The vast majority of searches on images are metadata-based. Although it is efficient to search for text-based metadata, such systems require humans to enter descriptions about each image in the repository. The consistency and completeness of metadata are always big problems.
For the past two decades, researchers have been working on various algorithms to retrieve desired images from a large collection by analyzing contents of images. This research area is generally called content-based image retrieval (CBIR). The basic idea of CBIR is to extract feature items from an image and make comparison with the target item or search reference. CBIR tools rank the images in the repository and present a few of the closest ones. The most commonly used feature items for comparison are color, texture, and shape, all of which are in pixel spaces. Stepping further, other researchers have tried to advance the searches into semantic spaces.

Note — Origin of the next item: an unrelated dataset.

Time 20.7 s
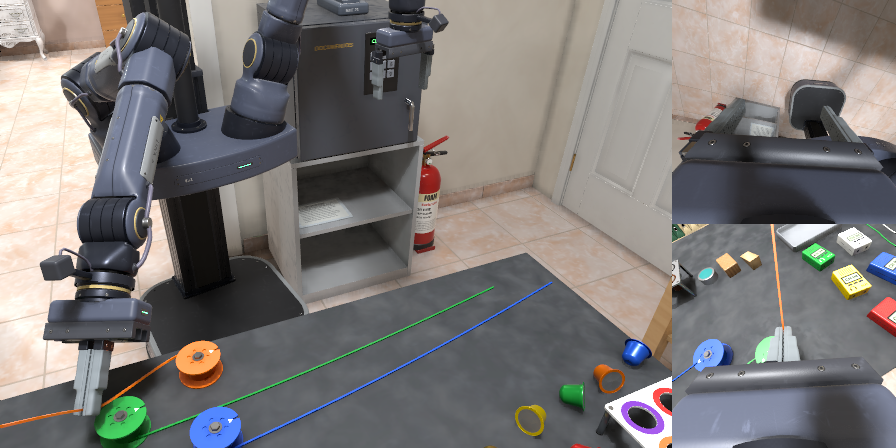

Color is the lowest level of physical characteristics that can be extracted from an image. It is relatively robust to measure and analyze. Texture refers to visual patterns in images. All surfaces, such as trees or clouds, can be modeled with texture. It contains essential information about the structure of surfaces and their relationship to surrounding environment. Shape refers to the boundary and region of a geometric object.
If digitization for CBIR is a major aim, post-scan processing is important in order to facilitate the feature extractions of color, texture, and shape. It is thus appropriate and desired to make the following adjustments which are recommended by NARA “Technical Guidelines for Digitizing Archival Materials for Electronic Access.”
1. Color and gamma correction
2. Tonal scale adaptation
3. Texture filtering to compensate for variations in originals
4. Sharpening to match appearance of the original
In addition to the technical considerations for scanning and image processing, carefully selecting materials for digitization is critical because the execution of CBIR is very time consuming as of today’s technologies.